Eleição é coisa séria, seriíssima. O país vai mudar e os veículos de comunicação são responsáveis por expor estas mudanças. O caso da Folha de S. Paulo é evidenciado por ser um veículo de âmbito nacional. Agora, imaginem as corruptelas deste Brasil a quantas andam?
Moro em Palmas e aqui as coisas são difíceis, dificílimas. Um jornal local, apelidado de "Panfletão do Governo" – por coincidência do destino coronelista, homônimo da Folha –, faz tudo, menos jornalismo. Para se ter uma idéia, praticamente todas as manchetes, desde o começo da campanha eleitoral, enfocam (com dezenas de fotos do tamanho de meia página) apenas um dos candidatos a governador do Tocantins. Obviamente, o apadrinhado por Siqueira Campos, atual governador.
Se já é complicado cobrar uma postura ética (imparcial como queiram) da Folha de Sampa, imagine da Folha do TO?

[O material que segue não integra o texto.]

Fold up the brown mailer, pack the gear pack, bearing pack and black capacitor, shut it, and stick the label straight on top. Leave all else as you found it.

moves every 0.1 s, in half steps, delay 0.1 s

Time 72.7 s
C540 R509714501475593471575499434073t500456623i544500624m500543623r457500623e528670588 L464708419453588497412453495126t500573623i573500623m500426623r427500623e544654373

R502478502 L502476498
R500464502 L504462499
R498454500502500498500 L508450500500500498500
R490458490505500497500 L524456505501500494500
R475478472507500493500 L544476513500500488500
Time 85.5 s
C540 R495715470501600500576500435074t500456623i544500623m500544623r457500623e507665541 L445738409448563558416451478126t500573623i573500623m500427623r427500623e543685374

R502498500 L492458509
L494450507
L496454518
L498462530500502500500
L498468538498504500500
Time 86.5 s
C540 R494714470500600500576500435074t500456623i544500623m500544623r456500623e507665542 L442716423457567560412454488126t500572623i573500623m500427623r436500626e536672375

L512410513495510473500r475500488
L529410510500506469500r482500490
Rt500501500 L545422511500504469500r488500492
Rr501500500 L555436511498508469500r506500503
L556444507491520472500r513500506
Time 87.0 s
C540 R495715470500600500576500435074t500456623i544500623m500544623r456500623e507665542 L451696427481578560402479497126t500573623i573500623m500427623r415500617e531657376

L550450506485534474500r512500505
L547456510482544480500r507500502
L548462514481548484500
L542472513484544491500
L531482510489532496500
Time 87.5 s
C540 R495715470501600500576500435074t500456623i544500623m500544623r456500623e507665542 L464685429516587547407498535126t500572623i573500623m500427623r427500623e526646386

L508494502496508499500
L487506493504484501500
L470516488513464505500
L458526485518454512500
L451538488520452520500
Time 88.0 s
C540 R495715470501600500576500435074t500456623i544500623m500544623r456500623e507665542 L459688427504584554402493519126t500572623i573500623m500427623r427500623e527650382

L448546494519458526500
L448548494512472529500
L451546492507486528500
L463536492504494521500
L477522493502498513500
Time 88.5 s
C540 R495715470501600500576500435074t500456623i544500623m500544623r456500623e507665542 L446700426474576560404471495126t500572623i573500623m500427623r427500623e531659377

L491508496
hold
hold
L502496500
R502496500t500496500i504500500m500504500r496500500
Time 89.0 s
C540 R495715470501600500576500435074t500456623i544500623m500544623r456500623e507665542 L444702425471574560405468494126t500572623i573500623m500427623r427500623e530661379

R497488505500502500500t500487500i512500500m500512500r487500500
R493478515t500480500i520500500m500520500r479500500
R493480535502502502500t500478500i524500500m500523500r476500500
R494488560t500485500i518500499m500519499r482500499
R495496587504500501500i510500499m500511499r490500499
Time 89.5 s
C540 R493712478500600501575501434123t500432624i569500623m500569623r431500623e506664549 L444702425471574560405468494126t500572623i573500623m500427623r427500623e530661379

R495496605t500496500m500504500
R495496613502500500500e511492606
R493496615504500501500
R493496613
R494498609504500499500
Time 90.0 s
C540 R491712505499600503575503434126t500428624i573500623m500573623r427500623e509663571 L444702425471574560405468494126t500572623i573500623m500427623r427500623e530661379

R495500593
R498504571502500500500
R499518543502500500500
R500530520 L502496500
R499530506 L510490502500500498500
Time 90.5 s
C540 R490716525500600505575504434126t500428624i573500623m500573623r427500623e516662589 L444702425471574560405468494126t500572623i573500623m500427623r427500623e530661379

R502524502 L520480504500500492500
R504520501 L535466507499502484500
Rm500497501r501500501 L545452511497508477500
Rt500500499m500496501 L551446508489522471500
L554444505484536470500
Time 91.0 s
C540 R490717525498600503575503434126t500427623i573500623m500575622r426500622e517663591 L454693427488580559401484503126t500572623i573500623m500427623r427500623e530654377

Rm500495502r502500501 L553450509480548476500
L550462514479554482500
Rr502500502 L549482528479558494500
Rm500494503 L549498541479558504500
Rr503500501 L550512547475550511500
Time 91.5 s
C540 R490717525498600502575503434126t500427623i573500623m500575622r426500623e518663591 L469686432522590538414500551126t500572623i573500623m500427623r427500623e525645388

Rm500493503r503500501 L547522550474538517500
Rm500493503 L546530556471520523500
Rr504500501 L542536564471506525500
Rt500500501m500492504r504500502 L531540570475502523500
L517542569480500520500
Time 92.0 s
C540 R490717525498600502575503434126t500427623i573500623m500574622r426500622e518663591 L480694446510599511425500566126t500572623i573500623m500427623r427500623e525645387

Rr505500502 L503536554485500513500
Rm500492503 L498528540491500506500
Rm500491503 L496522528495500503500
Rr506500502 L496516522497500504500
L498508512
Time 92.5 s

Aqui vai um exemplo singelo da edição de 25/9/2002 do editorial desse respeitável jornal sobre o atual senador destas paragens, por sinal, filho de Siqueira:
"Eduardo, de um lado, viveu a emoção de ver o pai saindo de uma cirurgia que envolveu riscos e traumas. Do outro, a responsabilidade de manter o dinamismo da campanha, o entusiasmo dos candidatos, o voto do eleitor. O discurso de antes perdeu o significado. Agora, ele tem cara de senador, tem cara de líder, tem a fibra de Siqueira. Tem futuro."
Lucas Milhomens
Na mira, o "Coronel do Cerrado"
Foi uma grata surpresa ver no Observatório da Imprensa, finalmente, uma grande cobertura sobre a guerra midiática que vivemos em Brasília. Como bem escreveram Alberto Dines e Vera Silva, a imprensa brasileira deixou o Correio Braziliense sozinho no front contra Joaquim Roriz, e só agora percebeu a ditadura que se instalou na Capital Federal. Tanto se falou de Jader, ACM, Sarney e outros déspotas, e deixaram o "Coronel do Cerrado" lindo, leve e solto. Parabéns aos colegas da Universidade de Brasília pelas brilhantes análises.
Alexandre Sena, Brasília
O modelito da Folha
Foi cômica a matéria da visita de Serra a Palmas. Não pertenço ao mundo jornalístico, mas creio que, além das matérias semiprontas, deve existir o hábito de usar modelos de reportagem. Na hora oportuna, substituem-se os textos-chave. Como o fim da matéria "Presidenciáveis tentam ‘seduzir’ mulheres, que podem virar o jogo", de 29/9/2002, da Folha, na qual a jornalista Fabiana Futema esqueceu-se de substituir os "xx%". Vejam em <http://www.uol.com.br/folha/brasil/ult96u38647.shtml>:
"Segundo o Datafolha, o preferido do eleitorado feminino é Luiz Inácio Lula da Silva, com xx% das intenções de voto, seguido por José Serra, com xx%. O ‘charme’ dos candidatos será decisivo nesta última semana da campanha eleitoral já que xx% das mulheres ainda estão indecisas. Quem abocanhar o voto desse eleitorado exigente tem grandes chances de reverter o resultado das urnas e consolidar uma vitória nas eleições de 2002."
Lilian Mitsue Chiba, São Pulo
Voto pelo Datafolha?
Exercício proposto ao leitor: o que será que a Folha quer dizer quando afirma, em seu comercial, que "não da pra votar num candidato sem antes conferir o resultado da última pesquisa Datafolha"?